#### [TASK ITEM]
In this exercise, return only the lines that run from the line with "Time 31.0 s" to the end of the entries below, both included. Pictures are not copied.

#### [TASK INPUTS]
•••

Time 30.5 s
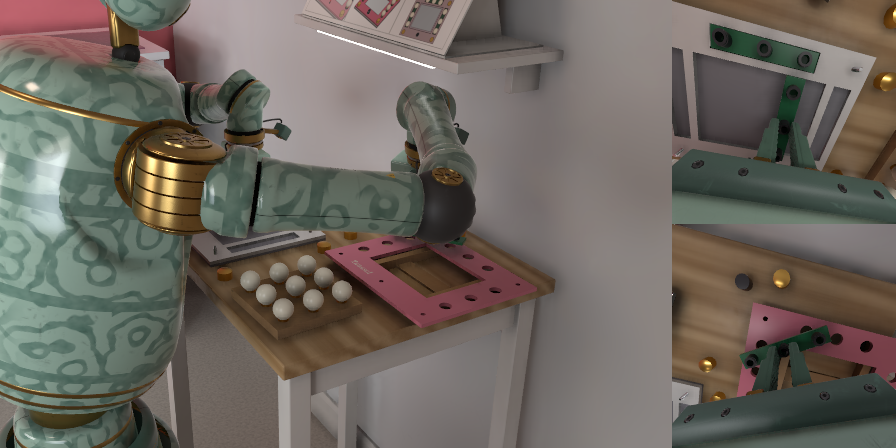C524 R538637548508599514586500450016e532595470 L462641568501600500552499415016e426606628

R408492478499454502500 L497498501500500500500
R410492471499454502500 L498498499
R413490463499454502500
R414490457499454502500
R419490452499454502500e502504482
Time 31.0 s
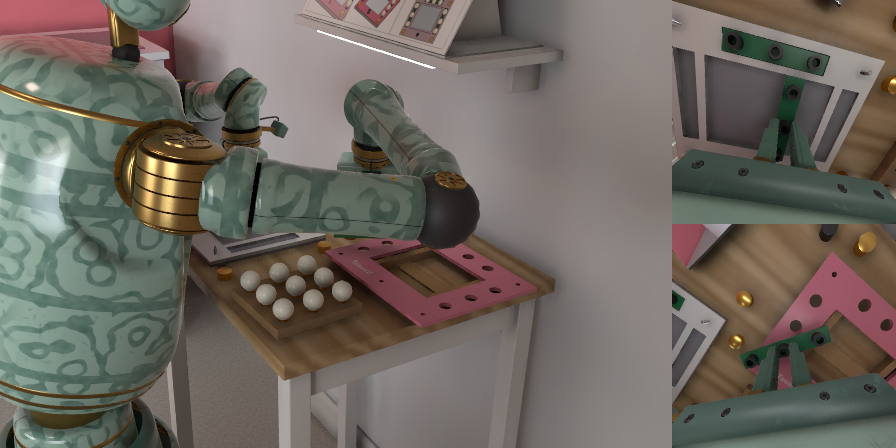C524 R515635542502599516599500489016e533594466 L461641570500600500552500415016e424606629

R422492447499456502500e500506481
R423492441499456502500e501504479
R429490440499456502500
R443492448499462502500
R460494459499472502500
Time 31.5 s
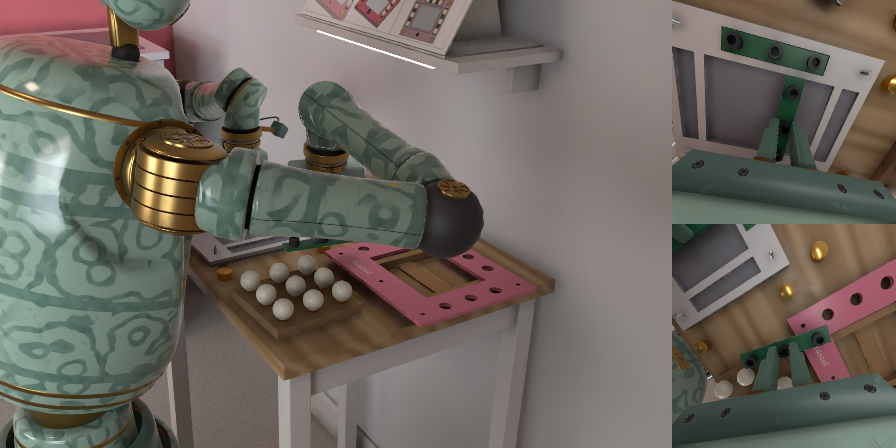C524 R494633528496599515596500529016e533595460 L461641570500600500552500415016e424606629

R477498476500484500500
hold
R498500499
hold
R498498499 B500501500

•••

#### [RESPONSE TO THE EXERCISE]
Time 31.0 s
C524 R515635542502599516599500489016e533594466 L461641570500600500552500415016e424606629

R422492447499456502500e500506481
R423492441499456502500e501504479
R429490440499456502500
R443492448499462502500
R460494459499472502500
Time 31.5 s
C524 R494633528496599515596500529016e533595460 L461641570500600500552500415016e424606629

R477498476500484500500
hold
R498500499
hold
R498498499 B500501500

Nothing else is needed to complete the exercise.